Parsing a large ttl file

Abhay Kujur

unread,

Oct 22, 2023, 7:07:27 PM10/22/23

to rdflib-dev

Hello,

I am working on a large ttl file of 20 GB, I try to read in using rdflib but the I am getting a error

killed

I am trying to create a smaller file from this file using grep command.

The sample data is yagoTransitiveType.ttl

grep "wordnet_" yagoTransitiveType.ttl >wordnet_yagoTransitiveType.ttl

The problem is that the file don't read the initial prefix like yago: and other, due to which rdflib is not able to parse the ttl file.

import rdflib

g = rdflib.Graph()

g.parse('yagoTransitiveType.ttl', format='ttl')

How can I fix the issue either by adding 10 lines after running grep command or any other way?

Nicholas Car

unread,

Oct 22, 2023, 8:14:14 PM10/22/23

to rdfli...@googlegroups.com

Turtle files have structure to them that a line-by-line sampler such as grep will break.
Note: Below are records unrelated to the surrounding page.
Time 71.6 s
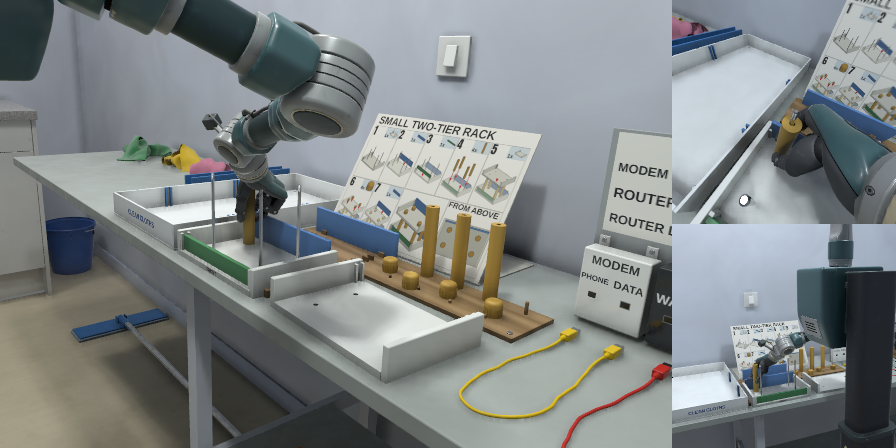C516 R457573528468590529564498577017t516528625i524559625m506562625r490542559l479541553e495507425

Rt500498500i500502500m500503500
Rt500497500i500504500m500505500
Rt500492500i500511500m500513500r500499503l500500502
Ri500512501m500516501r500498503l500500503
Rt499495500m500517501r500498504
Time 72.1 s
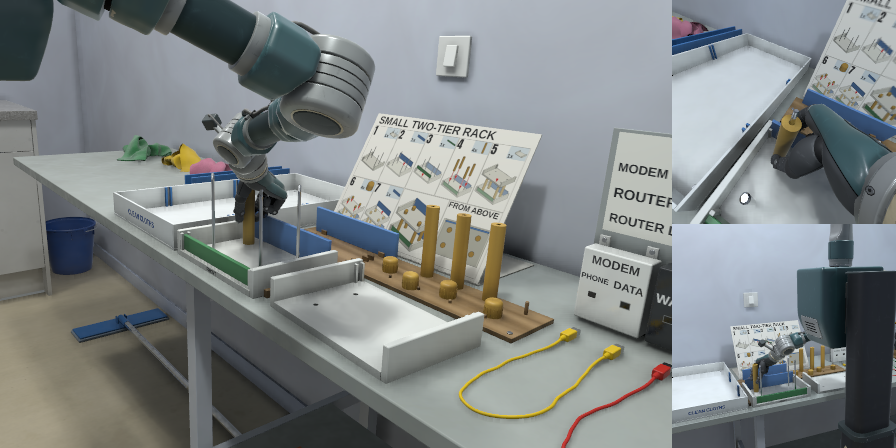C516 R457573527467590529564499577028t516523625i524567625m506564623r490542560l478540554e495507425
It's not just about the prefixes but other parts in the Turtle files too since many lines only make sense in groups of lines.
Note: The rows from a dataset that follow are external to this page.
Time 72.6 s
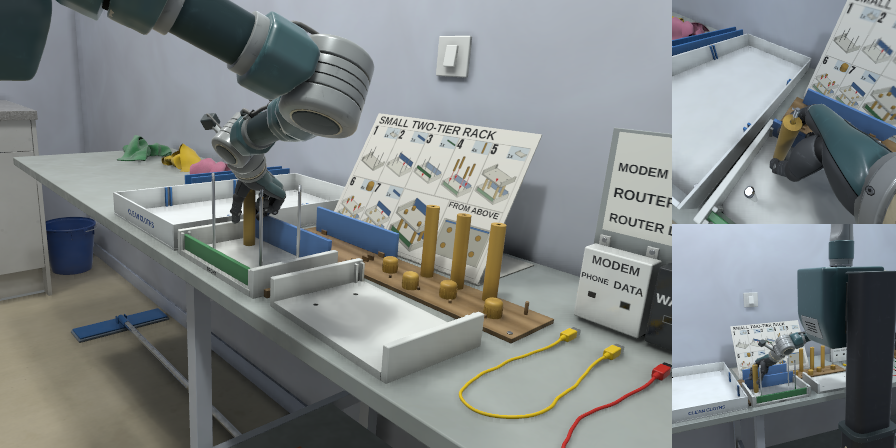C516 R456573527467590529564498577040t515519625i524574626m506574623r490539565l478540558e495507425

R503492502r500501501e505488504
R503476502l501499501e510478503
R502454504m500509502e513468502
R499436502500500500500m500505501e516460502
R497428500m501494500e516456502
If you want to sample an RDF file line-by-line, you need to serialise the file into N-Triples and then filter that, using some mechanism.
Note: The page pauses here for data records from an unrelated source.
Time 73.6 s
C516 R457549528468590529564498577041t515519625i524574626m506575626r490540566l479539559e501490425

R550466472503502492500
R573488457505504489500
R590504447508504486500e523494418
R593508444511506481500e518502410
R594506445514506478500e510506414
With a samples N-Triples file, you can then convert back to Turtle. to preserve the original prefixes, you can re-add them to the graph when serialising using g.bind("prefix", Namespace("namespace")) for each one.

Regards, Nick

------- Original Message -------

--
http://github.com/RDFLib
---
You received this message because you are subscribed to the Google Groups "rdflib-dev" group.
To unsubscribe from this group and stop receiving emails from it, send an email to rdflib-dev+...@googlegroups.com.
To view this discussion on the web visit https://groups.google.com/d/msgid/rdflib-dev/43db0536-07ae-4e22-b073-9442ed08a5b0n%40googlegroups.com.

Abhay Kujur

unread,

Oct 23, 2023, 5:08:21 AM10/23/23

to rdflib-dev

Hello.

Thank you for making suggestions; the problem is handling large files, can you please suggest any efficient way to transform TTL to N-triple file?

Nicholas Car

unread,

Oct 23, 2023, 6:05:22 AM10/23/23

to rdfli...@googlegroups.com

If you are having trouble with RDFLib, you could use the Jena command line tool called RIOT - https://jena.apache.org/documentation/io/. It can format converts large files like 20GB.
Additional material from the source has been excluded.